Deep technical reference for the SciMLx autonomous research loop components, optimized for both NVIDIA GPUs (PyTorch) and Apple Silicon (MLX).

3-Tier Scientific Implementation (SI) Layer

SciMLx utilizes a modular SI layer in core/ to decouple scientific logic from underlying hardware and compute frameworks. The layer is organized into three tiers:

Tier 1: Foundations

Core math and device abstractions that provide a stable, hardware-agnostic base.

  • device.py (Hardware Agnostic Dispatch): Automatically detects the best available backend (CUDA, MLX, MPS, or CPU) and provides a single API for framework-agnostic tensor creation (to_array()) and device placement (to_device()).
  • units.py (SciMLTensor): Ensures mathematical and physical groundedness by performing dimensional analysis on every operation using the pint unit registry.
  • lie_math.py & heat_kernels.py (Geometric Math): Implements Lie Algebra foundations and mesh-based heat kernel signatures for geometry-aware operators.
  • oracle_constants.py (Buckingham Pi Theorem): Identifies dimensionless groups (like Reynolds or Péclet numbers) to aid in feature discovery and similarity analysis.

Tier 2: Models

Production-grade neural operators and the infrastructure to build them.

  • Dual-Backend Operators: All new models are implemented with both PyTorch (_torch.py) and MLX (_mlx.py) backends, managed by a central dispatcher (e.g., models/mff.py).
  • scaffold.py (Automated Scaffolding): Generates dual-backend model stubs from research proposals, ensuring feature parity across hardware.
  • losses.py (Physics-Informed Operators): Framework-agnostic implementations of Sobolev ($H^1$, $H^2$) and Spectral losses that penalize unphysical oscillations.
  • spectral_governor.py (Frequency Governance): Dynamically monitors the Fourier spectrum of residuals across backends and adjusts loss weighting to ensure high-frequency features are captured.

Tier 3: Production

Systems for scaling, deploying, and automating the research cycle.

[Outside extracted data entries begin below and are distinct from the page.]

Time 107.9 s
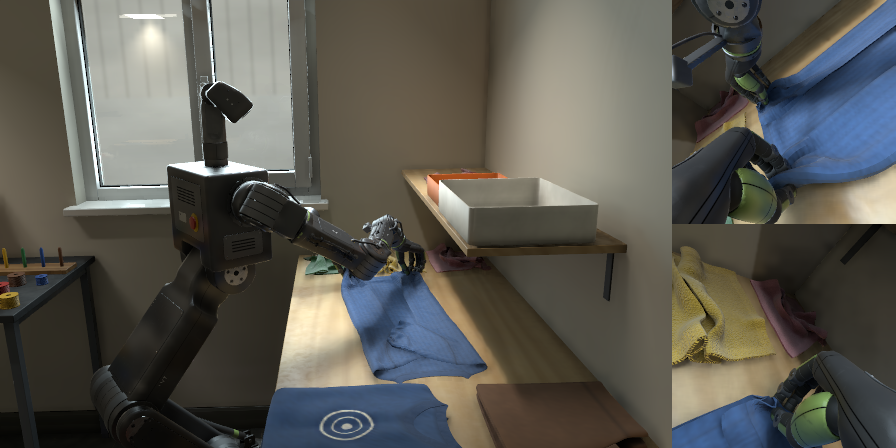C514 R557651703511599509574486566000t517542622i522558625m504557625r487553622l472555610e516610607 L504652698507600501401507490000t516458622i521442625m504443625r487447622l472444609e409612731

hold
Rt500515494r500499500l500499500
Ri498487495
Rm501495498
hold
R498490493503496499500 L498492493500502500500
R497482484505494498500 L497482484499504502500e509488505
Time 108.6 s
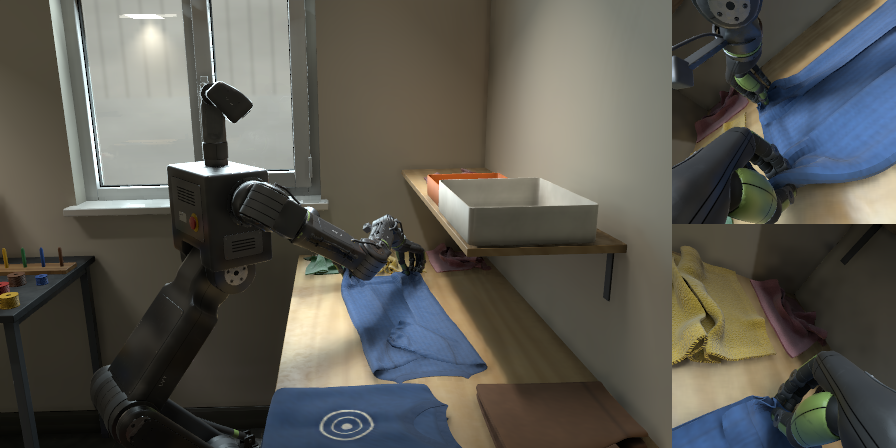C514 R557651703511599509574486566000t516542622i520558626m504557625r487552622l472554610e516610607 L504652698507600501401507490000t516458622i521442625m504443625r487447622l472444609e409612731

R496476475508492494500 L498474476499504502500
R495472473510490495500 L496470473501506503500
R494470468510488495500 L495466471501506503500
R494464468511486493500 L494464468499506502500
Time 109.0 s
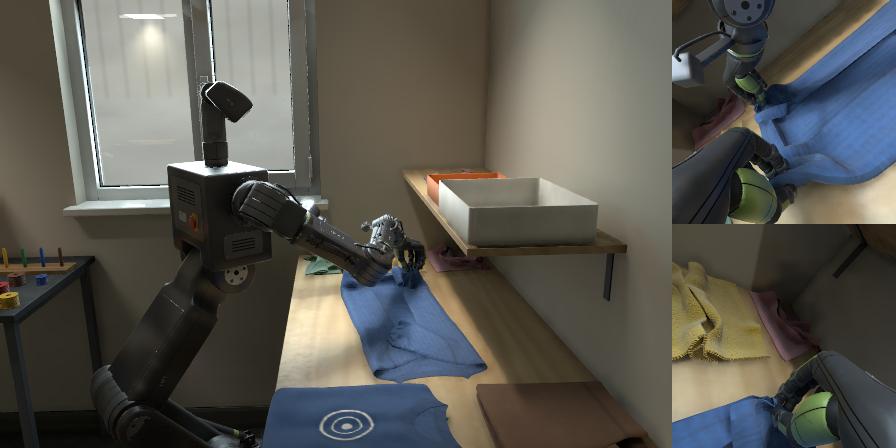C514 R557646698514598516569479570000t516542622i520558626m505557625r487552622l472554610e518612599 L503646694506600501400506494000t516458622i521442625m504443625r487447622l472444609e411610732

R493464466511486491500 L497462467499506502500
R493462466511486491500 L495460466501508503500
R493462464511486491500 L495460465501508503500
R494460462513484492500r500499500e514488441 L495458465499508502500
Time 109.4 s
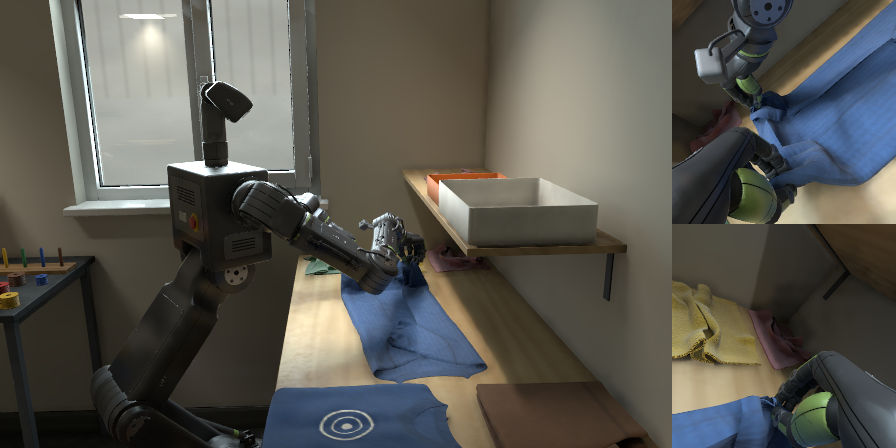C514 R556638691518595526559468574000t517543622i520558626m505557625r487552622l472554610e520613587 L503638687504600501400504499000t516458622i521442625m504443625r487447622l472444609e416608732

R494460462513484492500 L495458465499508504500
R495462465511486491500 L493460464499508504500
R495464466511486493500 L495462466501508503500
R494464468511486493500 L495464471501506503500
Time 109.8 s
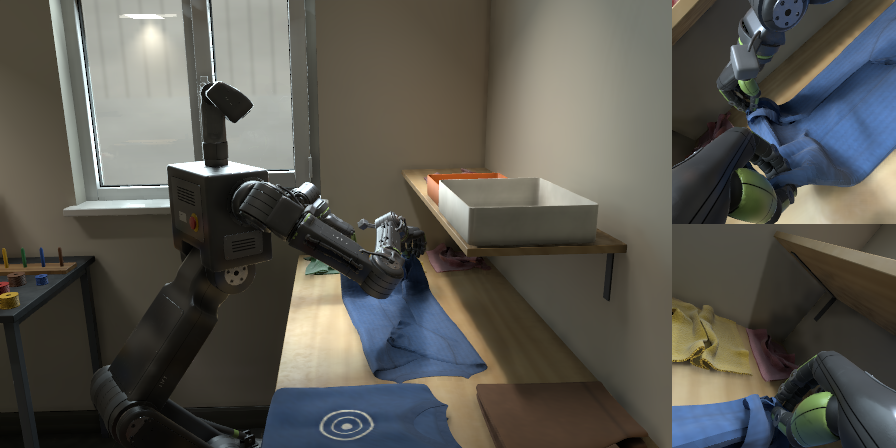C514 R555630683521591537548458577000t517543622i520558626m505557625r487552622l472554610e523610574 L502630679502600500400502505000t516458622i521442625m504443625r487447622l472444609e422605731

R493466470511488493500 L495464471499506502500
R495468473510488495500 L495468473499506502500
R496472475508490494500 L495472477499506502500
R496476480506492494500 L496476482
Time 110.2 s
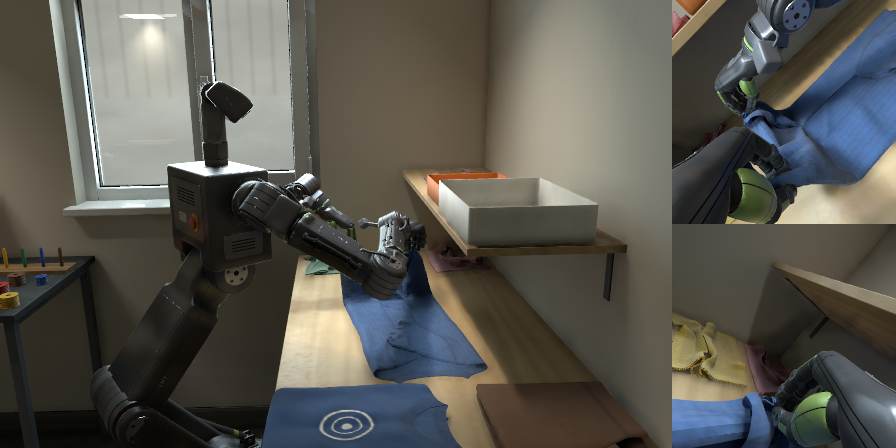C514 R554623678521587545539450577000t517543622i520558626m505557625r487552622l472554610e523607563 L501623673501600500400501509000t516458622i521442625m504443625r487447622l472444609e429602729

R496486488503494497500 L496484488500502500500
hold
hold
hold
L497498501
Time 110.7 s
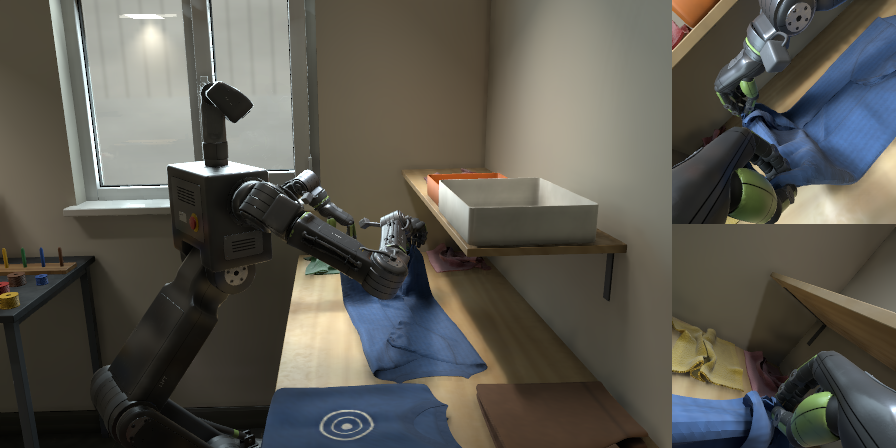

  • deployment.py: Integration with Google Cloud Platform (Vertex AI, Compute Engine) for serverless GPU training.
  • model_versioning.py: A centralized model registry and lineage tracking system for managing champion models.
  • hpo.py (Bayesian Optimization): Automated hyperparameter search that adapts to hardware-specific constraints.
  • dp_federated.py (Differential Privacy): Logic for secure, privacy-preserving federated training of scientific models.
  • arxiv_agent.py (ASIL Pipeline): Orchestrates the Agentic Scientist Ideation Loop, from literature review to automated model scaffolding.

Two-Mode Operation

The system supports two operating modes that can be mixed within a session:

Mode A — Human-Guided
A human (or AI agent) reads RESEARCH_BRAIN.md, interprets results, edits experiments.yaml directly, and invokes autorun.py to execute the queue. The system handles execution, retry, and logging; the human handles strategy.

Mode B — Fully Autonomous (agent_loop.py)
agent_loop.py performs one full autonomous cycle:

  1. Calls tracker.analyze_lineage() to build per-benchmark summaries.
  2. Calls HypothesisEngine.analyze_benchmark() for each priority benchmark.
  3. Calls BayesianHPO.ask() to sample hyperparameters.
  4. Generates new ExperimentConfig entries and appends them to experiments.yaml.
  5. Triggers autorun.py to process the queue on NVIDIA GPUs.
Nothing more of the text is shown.